Appended data does not need to be stored as an archive, but can be referenced directly on the current version of the cube; however, any data that is deleted or overwritten must be stored in an archive data cube. A data selection creates a stream of observation data in the order of the cube dimensions. Thus, it is not necessary for the archive data cube to have the same structure as the updated/deleted data cube. A single-dimension data cube is sufficient to store the changed data. It is even possible and efficient to use a single archive data cube to store multiple data updates:
archiving data
Fig. 11 Archiving data of two update steps

2.3.6 Data Package Changes

A changeset in the data package part of the ADF file contains the added and removed files and folders, and any data updates in the files.
Note
This version of the API only supports a limited audit trail on data package. Addition and removal of the files and folders is tracked, but removed files are not archived. Data updates in the files are limited to appends. This means that no existing data can be changed. Also, currently the the actual data change is not tracked on the logical level of the data package, but only on the underlying layer of the HDF dataset.
See section HDF changes
The change tracking is similar to the data cube change tracking. Instead of data selections, the updated data is referenced using segments. Segments are parts of a binary stream of data with a known starting position and a length.
data package changeset
Fig. 12 Data package changeset

2.3.7 HDF changes

Data cubes and data package nodes are implemented in ADF as HDF datasets and groups. Folders are implemented as HDF groups, files as HDF datasets, and data cubes are implemented as a set of HDF datasets within an HDF group. If audit trail is activated on an ADF file, changes to these implementation artifacts will also fall under the audit trail. The changesets of the HDF artifacts are again similar to those of the data cubes. A changeset is the addition, removal, and data update of HDF datasets resp. HDF groups. The data update references into the HDF datasets is described using HDF hyperslabs.
HDF changeset
Fig. 13 HDF changeset
Note
Only removed datasets are archived by moving them into an archive group. Groups and named types can be fully restored using metadata only.

2.4 Electronic Signatures

The ADF audit trail ontology provides vocabulary to store electronic signatures in the data description.
electronic signature
Fig. 14 Electronic signature
An electronic signature signs some resource. The properties for the signature are
signed on
time of the signature
motivated by
motivation as generic text
had motivation
a relation to a detailed motivation. There are two kind of motivations: purpose and reason. Both are not further specified and act only as a plug-in point for an Allotrope domain ontology.
signed by
the person who signed; this agent must be further identified using the FOAF and ORG vocabularies, but the minimum shape for a person is not part of this specification
signed with
the software that has been used to create the electronic signature. The minimum shape of the software agent is not part of this specification

2.5 Versioning

This audit trail specification currently defines no policy on what the version IRI for the ADF file should look like; it is simply a reference point for tracking the state. However, the audit trail API uses the org.allotrope.audit.service.VersioningService service for generating version IRIs. Its implementation applies the following canonical versioning scheme, following a RESTful, linked data approach:

Any resource IRI becomes a versioned resource IRI by appending /version/ to it, followed by either a version string (if defined), or a timestamp based version string if not. The timestamp based version string is the ISO 8601 date-time format string in UTC of the time the version is created.
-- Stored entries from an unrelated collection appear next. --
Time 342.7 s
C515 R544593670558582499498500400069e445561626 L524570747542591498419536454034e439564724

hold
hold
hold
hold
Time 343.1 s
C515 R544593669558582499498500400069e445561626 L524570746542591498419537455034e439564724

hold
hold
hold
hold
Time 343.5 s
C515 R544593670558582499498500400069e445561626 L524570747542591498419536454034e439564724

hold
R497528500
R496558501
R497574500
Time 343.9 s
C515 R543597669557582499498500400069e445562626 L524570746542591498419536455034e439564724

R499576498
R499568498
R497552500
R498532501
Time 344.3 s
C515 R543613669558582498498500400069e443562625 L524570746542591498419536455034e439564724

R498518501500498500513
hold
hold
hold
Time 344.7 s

A version IRI for an resource created on November 30th, 2016 at 11:45 a.m. UTC using the timestamp based versioning would be http://example.org/resource/version/2016-11-30T11:45:00. http://example.org/resource is base URL of the resource.

The current versioning service implementation uses a version string that is an incremented integer. The provenance and the version strings are described using the PAV vocabulary.

The initial version of the ADF file has the (locally resolvable) IRI adf://self/version/0. adf://self/ is the local ADF URL of the ADF file, which is an alias its the public UUID URN. The version metadata is

Example 5

		<adf://self> pav:hasVersion <adf://self/version/0> ;
		             pav:currentVersion <adf://self/version/0> .

		<adf://self/version/0> pav:hasVersion "0" .
	
The next version IRI becomes adf://self/version/1. Its version metadata is
Example 6

		<adf://self> pav:hasVersion <adf://self/version/0>, <adf://self/version/1> ;
		             pav:currentVersion <adf://self/version/0> .

		<adf://self/version/1> pav:hasVersion "1" ;
		                       pav:previousVersion <adf://self/version/0> .
	

3. Additional specifications

This section specifies additional conventions on ADF files that are not audit trail specific and can also be applied outside of an audit trail context.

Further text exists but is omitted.